Data_Sheet_1_Screening of Polyvalent Phage-Resistant Escherichia coli Strains Based on Phage Receptor Analysis.pdf

Bacteria-based biotechnology processes are constantly under threat from bacteriophage infection, with phage contamination being a non-neglectable problem for microbial fermentation. The essence of this problem is the complex co-evolutionary relationship between phages and bacteria. The development of phage control strategies requires further knowledge about phage-host interactions, while the widespread use of Escherichia coli strain BL21 (DE3) in biotechnological processes makes the study of phage receptors in this strain particularly important. Here, eight phages infecting E. coli BL21 (DE3) via different receptors were isolated and subsequently identified as members of the genera T4virus, Js98virus, Felix01virus, T1virus, and Rtpvirus. Phage receptors were identified by whole-genome sequencing of phage-resistant E. coli strains and sequence comparison with wild-type BL21 (DE3).
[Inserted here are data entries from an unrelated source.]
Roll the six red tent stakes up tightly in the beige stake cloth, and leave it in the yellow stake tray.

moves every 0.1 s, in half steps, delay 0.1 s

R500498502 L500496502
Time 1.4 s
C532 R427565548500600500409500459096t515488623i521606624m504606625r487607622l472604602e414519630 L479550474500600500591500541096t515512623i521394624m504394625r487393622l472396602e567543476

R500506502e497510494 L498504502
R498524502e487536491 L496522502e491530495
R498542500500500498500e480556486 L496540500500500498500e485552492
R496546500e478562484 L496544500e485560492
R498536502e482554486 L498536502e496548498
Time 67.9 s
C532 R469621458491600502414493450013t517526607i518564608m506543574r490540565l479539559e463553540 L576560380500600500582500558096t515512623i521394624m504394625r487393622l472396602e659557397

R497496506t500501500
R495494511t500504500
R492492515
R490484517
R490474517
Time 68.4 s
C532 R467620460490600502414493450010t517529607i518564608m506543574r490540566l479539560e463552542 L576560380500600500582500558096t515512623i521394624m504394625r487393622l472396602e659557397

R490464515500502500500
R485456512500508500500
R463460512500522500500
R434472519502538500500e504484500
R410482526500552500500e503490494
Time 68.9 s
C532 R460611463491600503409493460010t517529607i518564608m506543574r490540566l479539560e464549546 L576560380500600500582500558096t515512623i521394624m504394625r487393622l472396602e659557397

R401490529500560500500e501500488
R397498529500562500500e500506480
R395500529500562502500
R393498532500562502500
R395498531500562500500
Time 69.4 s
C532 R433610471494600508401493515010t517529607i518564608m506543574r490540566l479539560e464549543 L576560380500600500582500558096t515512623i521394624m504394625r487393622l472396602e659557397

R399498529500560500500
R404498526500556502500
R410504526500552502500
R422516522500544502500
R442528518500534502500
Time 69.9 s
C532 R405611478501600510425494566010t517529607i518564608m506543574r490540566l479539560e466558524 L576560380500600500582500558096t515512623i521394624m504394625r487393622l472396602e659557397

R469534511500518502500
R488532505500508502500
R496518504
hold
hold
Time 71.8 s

Results showed that the receptors for the isolated phages, designated vB_EcoS_IME18, vB_EcoS_IME253, vB_EcoM_IME281, vB_EcoM_IME338, vB_EcoM_IME339, vB_EcoM_IME340, vB_EcoM_IME341, and vB_EcoS_IME347 were FhuA, FepA, OmpF, lipopolysaccharide, Tsx, OmpA, FadL, and YncD, respectively. A polyvalent phage-resistant BL21 (DE3)-derived strain, designated PR8, was then identified by screening with a phage cocktail consisting of the eight phages. Strain PR8 is resistant to 23 of 32 tested phages including Myoviridae and Siphoviridae phages. Strains BL21 (DE3) and PR8 showed similar expression levels of enhanced green fluorescent protein. Thus, PR8 may be used as a phage resistant strain for fermentation processes. The findings of this study contribute significantly to our knowledge of phage-host interactions and may help prevent phage contamination in fermentation.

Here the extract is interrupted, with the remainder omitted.